JPS622960Y2 - - Google Patents

Description

[Detailed Description of the Invention] The present invention relates to a drive circuit for a brushless DC motor, and is particularly designed to prevent differences in characteristics between forward rotation and reverse rotation of the motor.

Figure 1 shows a conventional example of a drive circuit for a brushless motor, in which the rotational angular position of a rotating magnet (hereinafter referred to as rotor magnet) of the motor is detected by a position detection element such as a Hall element 1, and the detected position is detected by a position detection element such as a Hall element 1. Accordingly, for example, the drive currents of the two-phase field coils 2 and 3 are switched and controlled. That is, by sending the two outputs from the Hall element 1, which is a position detection element, to the positive and negative input terminals of the operational amplifier 4 and the negative and positive input terminals of the operational amplifier 5, the outputs of these operational amplifiers 4 and 5 become as follows. They are made to be inverted versions of each other, or have a phase difference of 180° from each other. The outputs from these operational amplifiers 4 and 5 are sent to the bases of switching transistors 8 and 9 via resistors 6 and 7, respectively, and the collector outputs of these switching transistors 8 and 9 are sent via resistors 10 and 11, respectively. and is sent to the bases of driving transistors 12 and 13. These driving transistors 12, 13
Bidirectional transistors are used in
For example, they are connected in series with two-phase field coils 2 and 3, and these driving transistors 1
When field coils 2 and 13 are driven on and off, the drive currents of field coils 2 and 3 are controlled on and off.

In this motor drive circuit, field coil 2,
When the line 14 on the third side is at a positive voltage Vs and the line 15 on the emitter side of the drive transistors 12 and 13 is grounded, for example, when the switching transistor 8 is turned on, the collector potential of the transistor 8 is approximately equal to the circuit power supply. 16, a current flows through the resistor 10, and the base potential of the drive transistor 12 becomes approximately equal to the base-emitter saturation voltage _VBE of this transistor 12. are almost equal, so a voltage of approximately V _CC -V _BE appears across the resistor 10, and if the resistance value of this resistor 10 is selected appropriately, a sufficient base current can be obtained regardless of the value of the drive voltage Vs. can be applied to the driving transistor 12.

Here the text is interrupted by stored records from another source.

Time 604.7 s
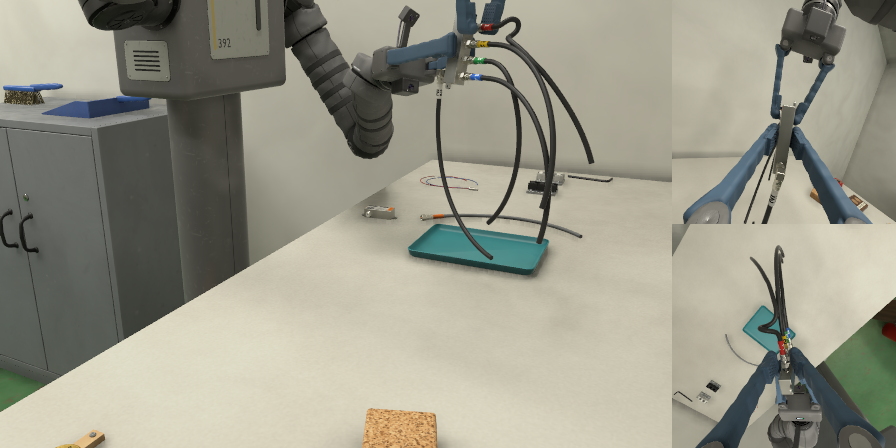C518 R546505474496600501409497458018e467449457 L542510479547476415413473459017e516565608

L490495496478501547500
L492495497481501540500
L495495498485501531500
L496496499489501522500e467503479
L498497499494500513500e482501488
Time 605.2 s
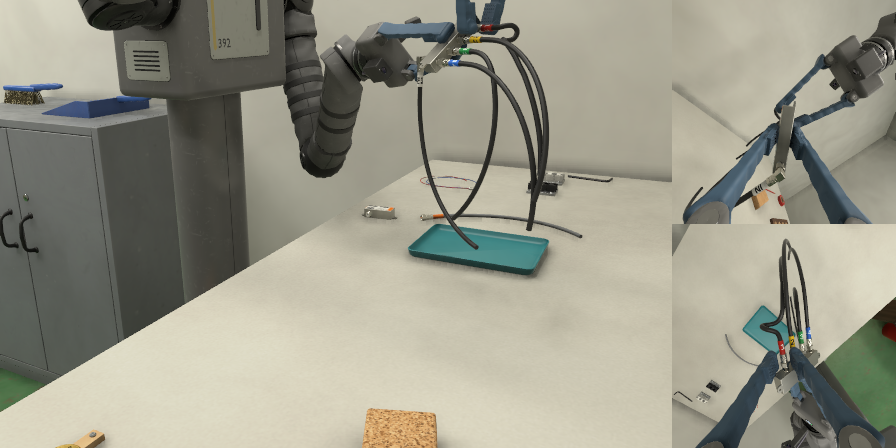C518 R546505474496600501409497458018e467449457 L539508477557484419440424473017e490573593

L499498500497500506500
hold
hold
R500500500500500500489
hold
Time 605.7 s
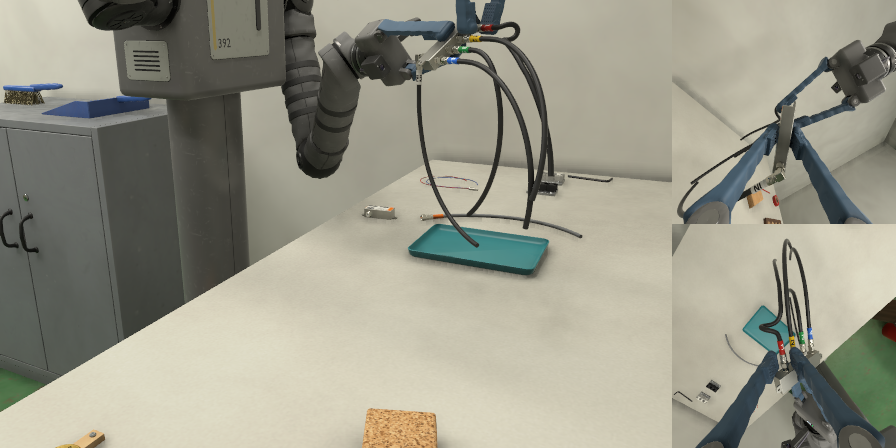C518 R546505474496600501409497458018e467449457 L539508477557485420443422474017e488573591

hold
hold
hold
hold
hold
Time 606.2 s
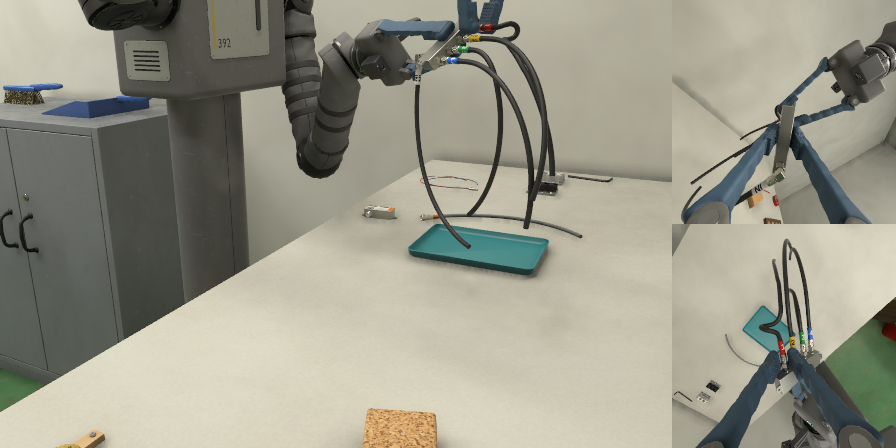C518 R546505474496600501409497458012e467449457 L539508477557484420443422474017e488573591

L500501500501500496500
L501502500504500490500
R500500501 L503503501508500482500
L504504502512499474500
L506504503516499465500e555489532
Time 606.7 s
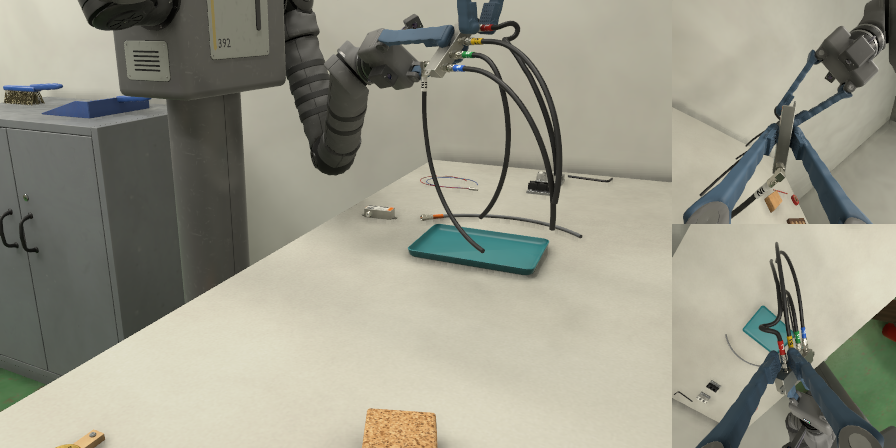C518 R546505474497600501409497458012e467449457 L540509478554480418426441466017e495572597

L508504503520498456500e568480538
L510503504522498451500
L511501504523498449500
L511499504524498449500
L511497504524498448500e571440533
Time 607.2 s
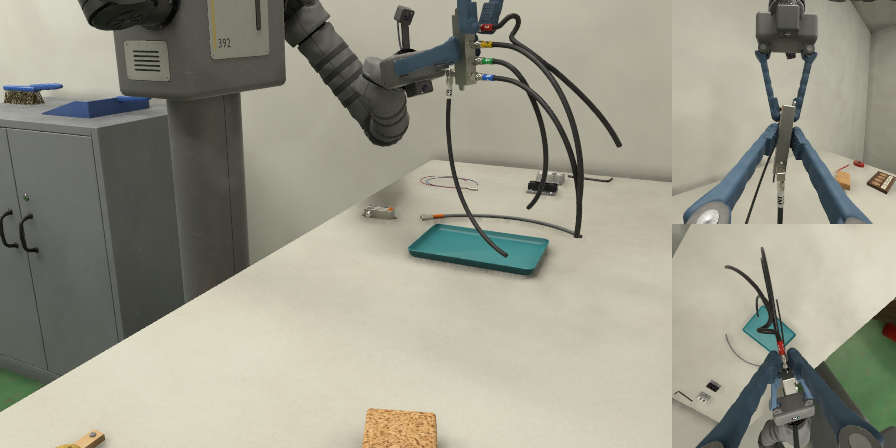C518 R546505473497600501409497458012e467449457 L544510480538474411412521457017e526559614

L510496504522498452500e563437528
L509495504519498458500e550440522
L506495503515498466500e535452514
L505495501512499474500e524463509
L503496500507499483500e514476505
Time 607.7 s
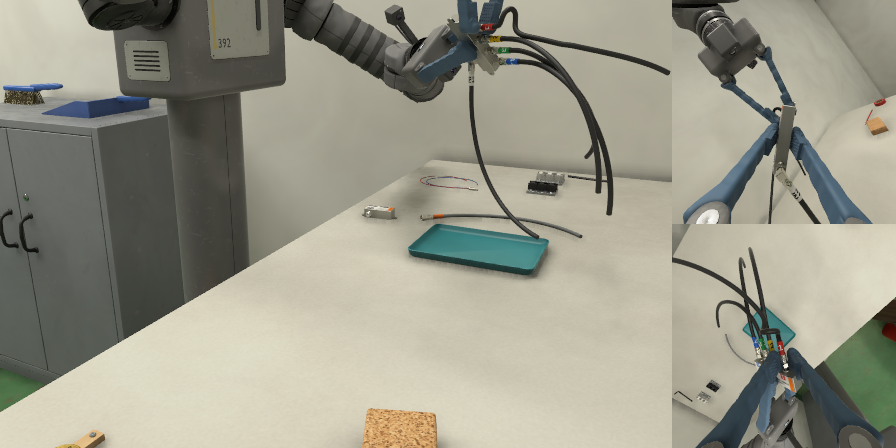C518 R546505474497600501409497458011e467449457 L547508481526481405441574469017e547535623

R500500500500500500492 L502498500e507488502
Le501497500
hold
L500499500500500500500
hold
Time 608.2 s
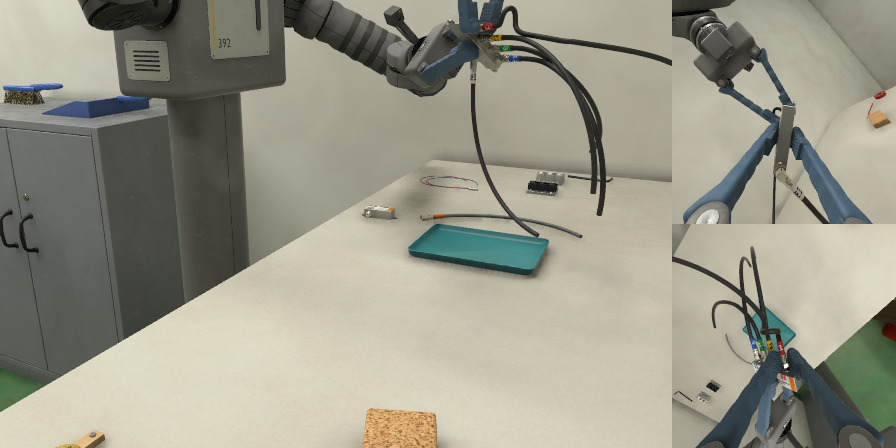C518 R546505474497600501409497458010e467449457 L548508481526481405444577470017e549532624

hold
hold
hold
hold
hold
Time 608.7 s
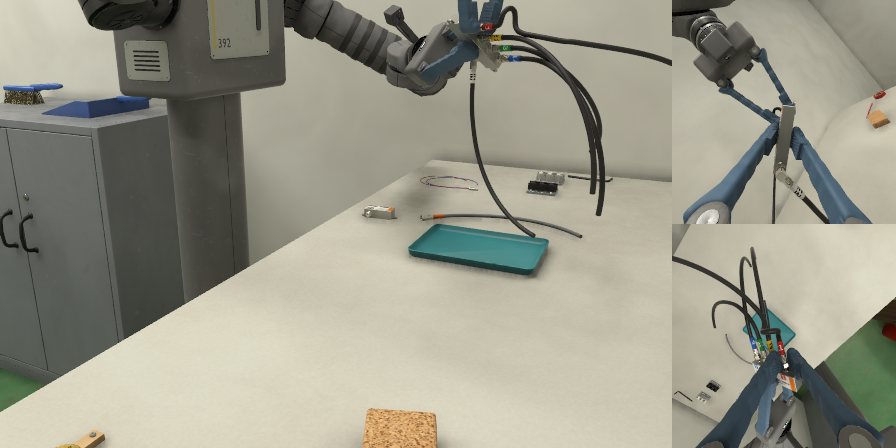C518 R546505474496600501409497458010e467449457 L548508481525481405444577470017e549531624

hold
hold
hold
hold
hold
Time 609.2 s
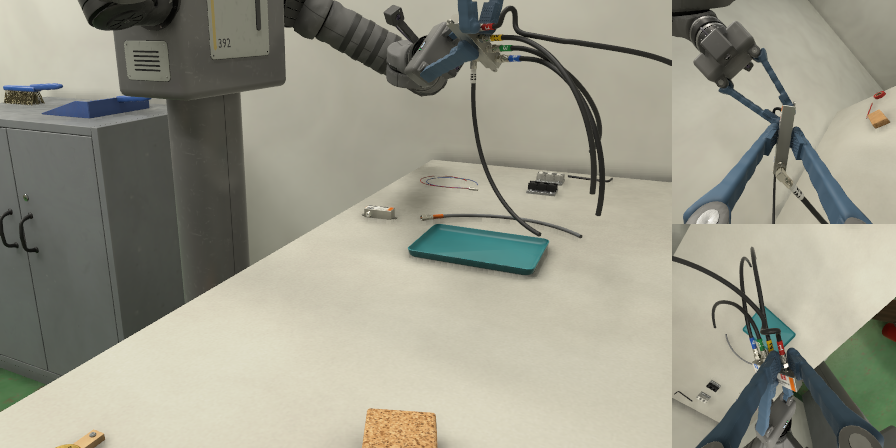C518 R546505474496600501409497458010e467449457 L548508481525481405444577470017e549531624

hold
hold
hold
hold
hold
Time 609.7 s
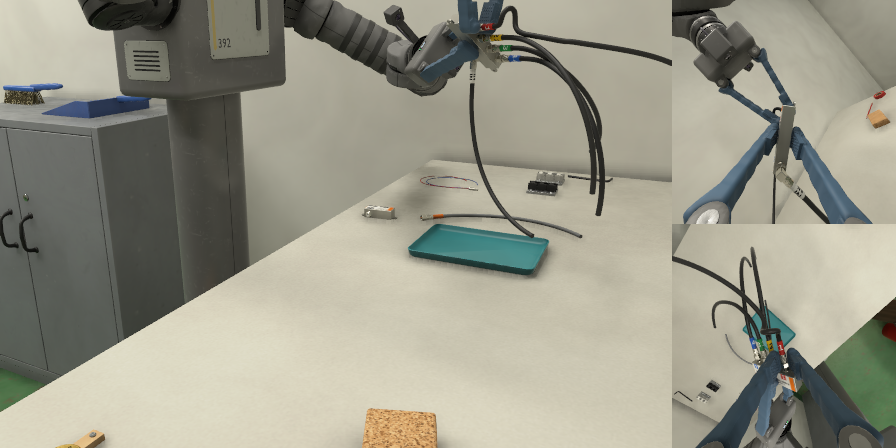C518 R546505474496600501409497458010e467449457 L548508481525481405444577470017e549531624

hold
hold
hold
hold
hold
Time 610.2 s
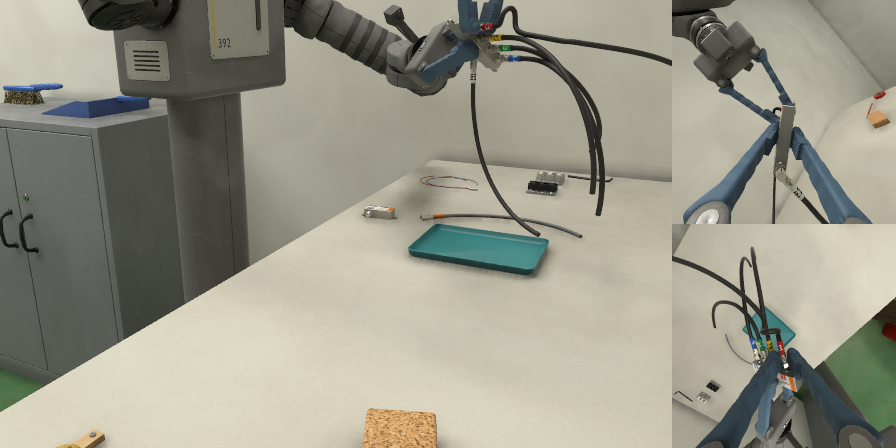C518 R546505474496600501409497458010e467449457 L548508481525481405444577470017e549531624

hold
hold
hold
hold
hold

By the way, in the drive circuit of such a brushless DC motor, when the direction of the current flowing through the field coils 2 and 3 is reversed to reverse the rotation of the motor, for example, the DC from the drive DC power supply 17 is reversed. The field coils 2 and 3 are supplied to the field coils 2 and 3 through the changeover switch 18.
When switching the line 14 to the switching terminal b side and setting the line 14 to the ground potential and the line 15 to approximately Vs, the following inconvenience occurs.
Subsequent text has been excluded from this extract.